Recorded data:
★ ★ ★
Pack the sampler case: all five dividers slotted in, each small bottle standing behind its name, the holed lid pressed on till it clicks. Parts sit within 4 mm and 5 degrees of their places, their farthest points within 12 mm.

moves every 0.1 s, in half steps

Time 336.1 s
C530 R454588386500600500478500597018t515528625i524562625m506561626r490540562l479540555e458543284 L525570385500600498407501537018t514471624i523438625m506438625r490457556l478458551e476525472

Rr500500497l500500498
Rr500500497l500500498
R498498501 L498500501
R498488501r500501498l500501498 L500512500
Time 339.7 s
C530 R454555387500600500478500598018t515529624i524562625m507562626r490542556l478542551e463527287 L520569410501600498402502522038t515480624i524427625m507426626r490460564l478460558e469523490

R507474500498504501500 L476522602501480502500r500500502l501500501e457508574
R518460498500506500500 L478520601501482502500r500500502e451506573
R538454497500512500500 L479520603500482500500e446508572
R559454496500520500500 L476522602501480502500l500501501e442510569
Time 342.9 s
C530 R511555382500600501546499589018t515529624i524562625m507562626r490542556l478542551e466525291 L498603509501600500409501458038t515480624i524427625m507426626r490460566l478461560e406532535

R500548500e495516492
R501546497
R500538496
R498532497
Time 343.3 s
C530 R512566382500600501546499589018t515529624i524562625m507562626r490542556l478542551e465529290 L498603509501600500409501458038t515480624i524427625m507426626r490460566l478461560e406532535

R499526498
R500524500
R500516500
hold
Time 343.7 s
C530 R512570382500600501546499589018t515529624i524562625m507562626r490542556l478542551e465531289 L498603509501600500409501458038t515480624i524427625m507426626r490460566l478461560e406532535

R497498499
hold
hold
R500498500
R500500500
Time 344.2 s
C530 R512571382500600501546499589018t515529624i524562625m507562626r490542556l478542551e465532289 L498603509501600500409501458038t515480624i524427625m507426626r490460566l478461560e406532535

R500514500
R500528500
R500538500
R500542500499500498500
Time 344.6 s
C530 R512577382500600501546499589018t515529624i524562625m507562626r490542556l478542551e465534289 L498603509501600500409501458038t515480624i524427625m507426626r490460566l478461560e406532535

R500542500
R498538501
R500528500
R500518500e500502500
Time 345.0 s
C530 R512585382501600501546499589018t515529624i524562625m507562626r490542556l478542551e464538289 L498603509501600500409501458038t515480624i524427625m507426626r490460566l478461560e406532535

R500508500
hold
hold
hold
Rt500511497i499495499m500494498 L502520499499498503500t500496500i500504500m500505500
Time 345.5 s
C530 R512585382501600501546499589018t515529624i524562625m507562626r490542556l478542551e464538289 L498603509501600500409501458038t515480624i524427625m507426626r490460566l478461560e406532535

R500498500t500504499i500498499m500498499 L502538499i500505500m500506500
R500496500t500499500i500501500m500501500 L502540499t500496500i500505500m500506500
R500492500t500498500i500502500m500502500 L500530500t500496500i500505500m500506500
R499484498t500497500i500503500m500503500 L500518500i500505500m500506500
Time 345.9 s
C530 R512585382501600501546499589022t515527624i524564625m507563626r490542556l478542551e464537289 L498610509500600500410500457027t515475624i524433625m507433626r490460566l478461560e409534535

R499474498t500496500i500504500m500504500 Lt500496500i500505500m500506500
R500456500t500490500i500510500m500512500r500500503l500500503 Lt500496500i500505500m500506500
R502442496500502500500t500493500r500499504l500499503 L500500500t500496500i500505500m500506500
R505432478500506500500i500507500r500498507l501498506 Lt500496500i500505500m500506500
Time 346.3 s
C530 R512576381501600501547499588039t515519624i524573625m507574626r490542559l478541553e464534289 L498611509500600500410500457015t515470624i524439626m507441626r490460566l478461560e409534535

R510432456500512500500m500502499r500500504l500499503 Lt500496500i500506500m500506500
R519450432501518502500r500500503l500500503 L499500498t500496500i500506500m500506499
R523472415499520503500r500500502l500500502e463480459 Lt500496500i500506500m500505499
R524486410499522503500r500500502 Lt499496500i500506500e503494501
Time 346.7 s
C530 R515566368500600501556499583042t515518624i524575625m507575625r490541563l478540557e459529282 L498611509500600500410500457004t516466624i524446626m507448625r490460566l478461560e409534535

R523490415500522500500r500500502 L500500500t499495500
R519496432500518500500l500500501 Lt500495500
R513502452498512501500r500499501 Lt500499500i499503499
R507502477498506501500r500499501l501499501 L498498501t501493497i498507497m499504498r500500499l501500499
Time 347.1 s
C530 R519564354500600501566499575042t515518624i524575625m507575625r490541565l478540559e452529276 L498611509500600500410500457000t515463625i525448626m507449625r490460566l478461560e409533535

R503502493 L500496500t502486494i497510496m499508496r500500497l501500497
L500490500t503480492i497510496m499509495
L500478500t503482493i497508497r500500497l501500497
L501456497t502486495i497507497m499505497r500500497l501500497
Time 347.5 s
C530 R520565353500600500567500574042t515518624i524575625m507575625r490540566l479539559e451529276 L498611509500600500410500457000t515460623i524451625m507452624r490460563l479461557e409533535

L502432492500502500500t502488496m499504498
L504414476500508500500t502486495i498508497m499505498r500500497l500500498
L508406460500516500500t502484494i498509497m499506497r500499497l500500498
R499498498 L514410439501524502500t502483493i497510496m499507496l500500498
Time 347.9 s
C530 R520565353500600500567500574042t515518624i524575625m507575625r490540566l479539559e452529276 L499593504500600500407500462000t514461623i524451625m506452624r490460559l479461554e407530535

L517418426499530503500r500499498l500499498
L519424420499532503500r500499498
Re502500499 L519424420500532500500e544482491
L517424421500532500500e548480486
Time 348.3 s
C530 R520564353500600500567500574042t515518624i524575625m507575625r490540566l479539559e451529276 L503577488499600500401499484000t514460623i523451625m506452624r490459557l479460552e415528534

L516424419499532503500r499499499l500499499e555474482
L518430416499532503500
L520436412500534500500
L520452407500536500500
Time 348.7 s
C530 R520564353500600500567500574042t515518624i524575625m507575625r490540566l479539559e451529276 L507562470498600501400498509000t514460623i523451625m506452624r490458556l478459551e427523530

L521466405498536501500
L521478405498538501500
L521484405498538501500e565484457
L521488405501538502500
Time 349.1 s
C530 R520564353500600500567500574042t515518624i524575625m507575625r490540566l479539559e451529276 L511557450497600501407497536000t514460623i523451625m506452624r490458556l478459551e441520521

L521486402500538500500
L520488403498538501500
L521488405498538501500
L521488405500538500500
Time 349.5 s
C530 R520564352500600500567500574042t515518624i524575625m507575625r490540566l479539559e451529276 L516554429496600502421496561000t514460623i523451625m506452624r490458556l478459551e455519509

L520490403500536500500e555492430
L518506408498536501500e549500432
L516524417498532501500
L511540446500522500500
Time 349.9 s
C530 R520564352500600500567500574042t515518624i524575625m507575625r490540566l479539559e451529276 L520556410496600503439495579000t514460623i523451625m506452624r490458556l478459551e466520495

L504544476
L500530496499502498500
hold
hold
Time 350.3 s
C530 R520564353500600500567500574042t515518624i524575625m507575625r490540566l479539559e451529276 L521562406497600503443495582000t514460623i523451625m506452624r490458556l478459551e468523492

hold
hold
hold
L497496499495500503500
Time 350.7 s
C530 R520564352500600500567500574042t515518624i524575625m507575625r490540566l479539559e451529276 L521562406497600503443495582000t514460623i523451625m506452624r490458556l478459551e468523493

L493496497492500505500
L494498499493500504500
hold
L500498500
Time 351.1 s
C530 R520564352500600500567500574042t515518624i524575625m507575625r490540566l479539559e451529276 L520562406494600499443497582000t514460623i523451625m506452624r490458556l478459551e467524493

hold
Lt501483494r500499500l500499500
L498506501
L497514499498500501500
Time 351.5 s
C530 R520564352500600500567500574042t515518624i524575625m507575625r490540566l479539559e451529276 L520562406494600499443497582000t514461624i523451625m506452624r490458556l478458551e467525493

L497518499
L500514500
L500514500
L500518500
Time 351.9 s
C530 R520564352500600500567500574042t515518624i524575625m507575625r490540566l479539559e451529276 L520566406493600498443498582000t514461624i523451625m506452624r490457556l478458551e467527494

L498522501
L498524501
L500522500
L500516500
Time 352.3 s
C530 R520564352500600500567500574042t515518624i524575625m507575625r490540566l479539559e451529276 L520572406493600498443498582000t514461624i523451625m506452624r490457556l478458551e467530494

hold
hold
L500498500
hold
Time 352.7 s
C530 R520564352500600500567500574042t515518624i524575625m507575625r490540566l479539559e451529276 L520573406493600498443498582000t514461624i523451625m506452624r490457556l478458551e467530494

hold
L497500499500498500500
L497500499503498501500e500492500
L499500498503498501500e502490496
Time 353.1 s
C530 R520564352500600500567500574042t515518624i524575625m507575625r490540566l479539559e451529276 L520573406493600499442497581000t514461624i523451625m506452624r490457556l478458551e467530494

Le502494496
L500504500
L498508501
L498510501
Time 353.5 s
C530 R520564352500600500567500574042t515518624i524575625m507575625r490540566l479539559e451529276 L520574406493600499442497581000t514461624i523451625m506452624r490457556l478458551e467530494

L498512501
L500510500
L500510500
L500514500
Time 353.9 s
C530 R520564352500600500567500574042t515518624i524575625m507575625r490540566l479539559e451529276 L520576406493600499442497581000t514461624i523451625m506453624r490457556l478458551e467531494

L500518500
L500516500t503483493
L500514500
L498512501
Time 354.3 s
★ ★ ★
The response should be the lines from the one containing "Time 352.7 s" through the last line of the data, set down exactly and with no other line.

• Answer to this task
Time 352.7 s
C530 R520564352500600500567500574042t515518624i524575625m507575625r490540566l479539559e451529276 L520573406493600498443498582000t514461624i523451625m506452624r490457556l478458551e467530494

hold
L497500499500498500500
L497500499503498501500e500492500
L499500498503498501500e502490496
Time 353.1 s
C530 R520564352500600500567500574042t515518624i524575625m507575625r490540566l479539559e451529276 L520573406493600499442497581000t514461624i523451625m506452624r490457556l478458551e467530494

Le502494496
L500504500
L498508501
L498510501
Time 353.5 s
C530 R520564352500600500567500574042t515518624i524575625m507575625r490540566l479539559e451529276 L520574406493600499442497581000t514461624i523451625m506452624r490457556l478458551e467530494

L498512501
L500510500
L500510500
L500514500
Time 353.9 s
C530 R520564352500600500567500574042t515518624i524575625m507575625r490540566l479539559e451529276 L520576406493600499442497581000t514461624i523451625m506453624r490457556l478458551e467531494

L500518500
L500516500t503483493
L500514500
L498512501
Time 354.3 s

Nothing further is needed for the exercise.